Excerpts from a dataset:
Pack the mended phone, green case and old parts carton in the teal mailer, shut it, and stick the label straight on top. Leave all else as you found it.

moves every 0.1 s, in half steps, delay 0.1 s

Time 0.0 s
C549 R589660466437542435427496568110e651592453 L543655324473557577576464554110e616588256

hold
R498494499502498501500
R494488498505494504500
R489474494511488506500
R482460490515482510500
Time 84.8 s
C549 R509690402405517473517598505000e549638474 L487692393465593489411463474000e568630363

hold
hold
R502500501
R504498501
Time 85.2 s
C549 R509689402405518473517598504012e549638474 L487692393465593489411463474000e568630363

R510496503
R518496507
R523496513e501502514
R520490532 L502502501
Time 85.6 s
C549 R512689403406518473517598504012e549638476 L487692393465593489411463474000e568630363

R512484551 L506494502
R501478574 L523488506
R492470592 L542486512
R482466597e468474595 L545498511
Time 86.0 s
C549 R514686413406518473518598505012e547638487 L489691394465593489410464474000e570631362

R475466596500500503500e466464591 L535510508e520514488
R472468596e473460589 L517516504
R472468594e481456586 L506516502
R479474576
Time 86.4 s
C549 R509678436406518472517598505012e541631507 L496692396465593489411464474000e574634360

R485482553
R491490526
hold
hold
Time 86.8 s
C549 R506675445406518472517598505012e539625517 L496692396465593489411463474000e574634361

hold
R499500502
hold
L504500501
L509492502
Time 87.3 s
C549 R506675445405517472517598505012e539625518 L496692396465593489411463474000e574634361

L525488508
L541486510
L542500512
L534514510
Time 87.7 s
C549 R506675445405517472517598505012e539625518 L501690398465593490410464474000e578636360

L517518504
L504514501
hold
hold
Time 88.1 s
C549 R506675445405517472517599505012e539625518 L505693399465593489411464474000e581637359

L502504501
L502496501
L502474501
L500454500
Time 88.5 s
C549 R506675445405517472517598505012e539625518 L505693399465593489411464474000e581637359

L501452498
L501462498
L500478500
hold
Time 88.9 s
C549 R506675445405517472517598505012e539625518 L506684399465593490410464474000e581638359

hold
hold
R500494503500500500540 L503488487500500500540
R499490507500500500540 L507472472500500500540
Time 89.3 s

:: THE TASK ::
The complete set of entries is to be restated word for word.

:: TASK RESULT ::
Pack the mended phone, green case and old parts carton in the teal mailer, shut it, and stick the label straight on top. Leave all else as you found it.

moves every 0.1 s, in half steps, delay 0.1 s

Time 0.0 s
C549 R589660466437542435427496568110e651592453 L543655324473557577576464554110e616588256

hold
R498494499502498501500
R494488498505494504500
R489474494511488506500
R482460490515482510500
Time 84.8 s
C549 R509690402405517473517598505000e549638474 L487692393465593489411463474000e568630363

hold
hold
R502500501
R504498501
Time 85.2 s
C549 R509689402405518473517598504012e549638474 L487692393465593489411463474000e568630363

R510496503
R518496507
R523496513e501502514
R520490532 L502502501
Time 85.6 s
C549 R512689403406518473517598504012e549638476 L487692393465593489411463474000e568630363

R512484551 L506494502
R501478574 L523488506
R492470592 L542486512
R482466597e468474595 L545498511
Time 86.0 s
C549 R514686413406518473518598505012e547638487 L489691394465593489410464474000e570631362

R475466596500500503500e466464591 L535510508e520514488
R472468596e473460589 L517516504
R472468594e481456586 L506516502
R479474576
Time 86.4 s
C549 R509678436406518472517598505012e541631507 L496692396465593489411464474000e574634360

R485482553
R491490526
hold
hold
Time 86.8 s
C549 R506675445406518472517598505012e539625517 L496692396465593489411463474000e574634361

hold
R499500502
hold
L504500501
L509492502
Time 87.3 s
C549 R506675445405517472517598505012e539625518 L496692396465593489411463474000e574634361

L525488508
L541486510
L542500512
L534514510
Time 87.7 s
C549 R506675445405517472517598505012e539625518 L501690398465593490410464474000e578636360

L517518504
L504514501
hold
hold
Time 88.1 s
C549 R506675445405517472517599505012e539625518 L505693399465593489411464474000e581637359

L502504501
L502496501
L502474501
L500454500
Time 88.5 s
C549 R506675445405517472517598505012e539625518 L505693399465593489411464474000e581637359

L501452498
L501462498
L500478500
hold
Time 88.9 s
C549 R506675445405517472517598505012e539625518 L506684399465593490410464474000e581638359

hold
hold
R500494503500500500540 L503488487500500500540
R499490507500500500540 L507472472500500500540
Time 89.3 s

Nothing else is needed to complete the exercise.